How to compare AI detector APIs

Do not compare AI detectors by copying vendor accuracy claims into a spreadsheet. Compare the decision workflow: evidence, reproducibility, false-positive behavior, data residency, and how uncertainty is handled.

Short answer

When evaluating Humaniser, Originality.ai, GPTZero, Sapling, or any other detector, use the same labelled sample, the same threshold policy, and the same review process. Treat vendor claims as context until they have been reproduced on your corpus.

Comparison criteria

Criterion Why it matters
Reproducible evaluation Your content domain may behave differently from public benchmark text.
False-positive reporting Formal, ESL, citation-heavy, and templated writing can be harder to classify safely.
Abstention A detector that can say manual review avoids forcing uncertain text into a binary label.
Per-sentence rationale Reviewers need to see the spans behind the verdict, not only a percentage.
EU or self-hosted deployment Data residency and operational control can be decisive for regulated workflows.
Analysis records and versioning Audit records need model references, timestamps, and stable evidence.

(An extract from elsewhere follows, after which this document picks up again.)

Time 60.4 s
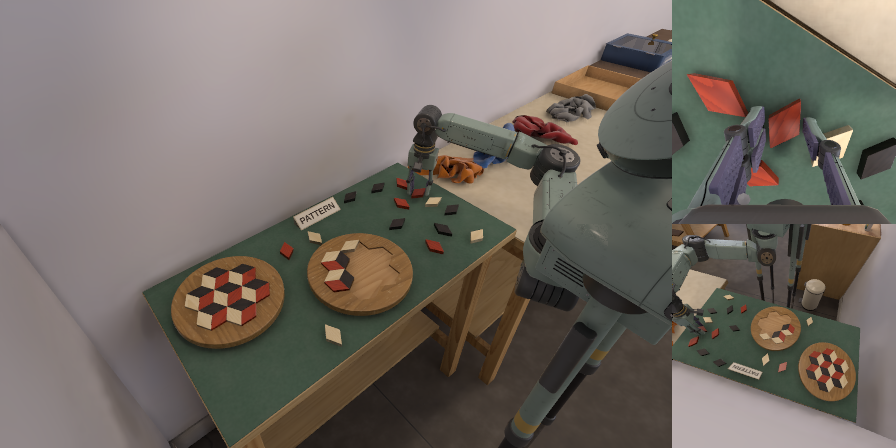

Minimal evaluation protocol

1. Freeze the candidate detector version and settings.
2. Build a labelled sample from your actual workflow.
3. Separate human, AI-assisted, fully generated, ESL, and template-heavy text.
4. Measure false positives and false negatives at the threshold you would enforce.
5. Review abstentions separately instead of treating them as errors.
6. Keep the minimum analysis metadata, model versions, and reviewer notes with the run.

How Humaniser wants to be compared

Humaniser should be evaluated on the same corpus and policy threshold as competing detectors. The useful comparison is not "who claims the highest accuracy"; it is whether the workflow can reproduce the result, inspect sentence-level rationale, keep text inside the required jurisdiction, and preserve a reviewer-friendly audit trail.

What not to claim

  • Do not claim that one detector is better than another without a published test set and metric.
  • Do not treat a detector score as proof of authorship.
  • Do not average away language or content-type failures.
  • Do not enforce a threshold before reviewing false positives on your own corpus.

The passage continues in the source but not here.